The second writer that’s influenced me the most is my friend and mentor Niall Griffiths. His characters are familiar and relatable; lost, poor, addicted, searching for some kind of meaning. Yet through his lyrical prose and epic narratives, these normal people (Welsh, Scouse, Brummie) live tragedies as grand as anything Greek or Shakespearean. His works taught me that I can write about my own community without shying away from big ideas. Broken Ghost is the one I revisit most often.

And what role does reading play in your creative practice?

Reading is absolutely crucial in my creative practice. If I find myself uninspired, it’s probably because I’m not reading enough. And more important than reading, is rereading. I’ve read my favourite books countless times, in the same way my favourite songs have been played to death. It helps me get a deep knowledge of the rhythms and beats of a book, and I notice something new every time.

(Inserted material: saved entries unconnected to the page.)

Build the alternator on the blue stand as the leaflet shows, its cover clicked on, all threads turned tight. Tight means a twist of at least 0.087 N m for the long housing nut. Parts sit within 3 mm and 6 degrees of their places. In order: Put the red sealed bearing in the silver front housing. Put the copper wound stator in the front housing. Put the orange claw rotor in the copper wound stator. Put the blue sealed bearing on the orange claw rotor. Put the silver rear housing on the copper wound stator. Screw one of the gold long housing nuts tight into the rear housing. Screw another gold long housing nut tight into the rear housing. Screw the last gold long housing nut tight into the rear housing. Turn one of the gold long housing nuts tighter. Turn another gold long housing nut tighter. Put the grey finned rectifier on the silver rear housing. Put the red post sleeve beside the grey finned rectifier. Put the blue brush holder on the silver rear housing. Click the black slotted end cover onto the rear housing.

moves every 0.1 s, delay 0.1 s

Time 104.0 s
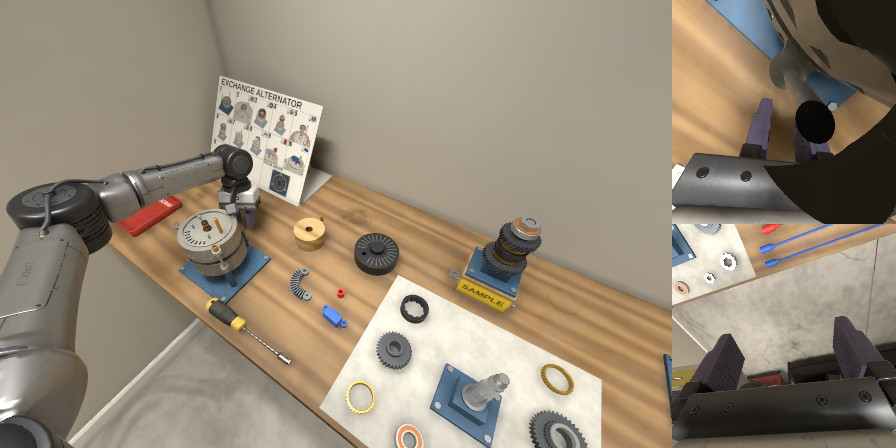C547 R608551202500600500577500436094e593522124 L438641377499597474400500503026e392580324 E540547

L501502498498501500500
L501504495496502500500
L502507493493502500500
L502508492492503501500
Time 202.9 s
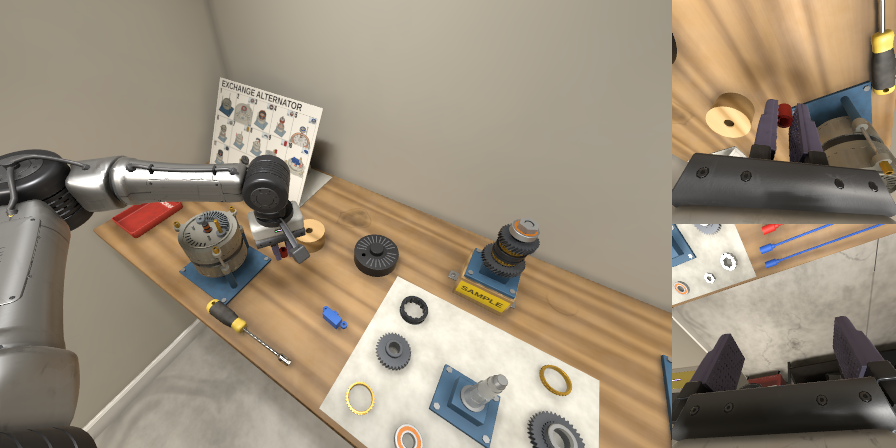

Tell us about something you are really proud of.

In my writing career, I’m very proud of the magazine that I’m launching this year with fellow writers Rosie Adams, Gemma June Howell, Alix Edwards, and Katrina Moinet. It’s called (Un)Common, and its aim is to give a platform to underrepresented and unpublished writers. We’re reading submissions for the first issue at the moment, and we’ve had some great stuff. It’s going to be really special.

What’s the best advice you’ve been given as a writer developing your practice?

Find joy in the process, not the result. You could say that about anything, not just writing, but I think it’s the most important. Also stay consistent, read often, find a community of writers, and take care of your physical and mental health.

There are so many ways to have a creative career. What would your life as a ‘working’ writer look like for you?

I wake up just before seven (beating my alarm), head downstairs, stretch, sit down with a few mindful breaths, then take the dog for a run on the field. After breakfast I sit at the computer with a coffee. I’m there for five hours (minus toilet breaks and trips to the kettle). At two, I save what I have (word count doesn’t matter, as long as it was five mindful hours). I go to the gym, Parkway Drive’s Deep Blue fuelling the reps and sets, then come home and shower. I play a game, watch a film, or read for a couple of hours, then cook tea for my partner. We discuss our respective days, then go for a walk on the prom as the sun sets. In bed, I get a good three of hours of reading done before drifting off.

That’s the dream, of course, but reality is far more chaotic. I would be over the moon to find a day job other than the retail and bar work that frazzles my neurodivergent brain. I made a decent amount from freelance journalism once, but that’s dwindling thanks to AI. If I could once again find rewarding work that’s writing adjacent; mentoring, running courses, editing – and that leaves me with time and energy to write – then I would be very happy.

Ben Huxley is a writer from Colwyn Bay. His journalism and non-fiction have been published by Radio Times, The Escapist, TechRadar, Live Science, and WhatCulture. His fiction has been published by Lucent Dreaming. In 2022, shortly after finishing his MA in creative writing at Bangor, he was selected for Literature Wales’ Representing Wales programme. He will be a Hay Festival Writer at Work in 2026.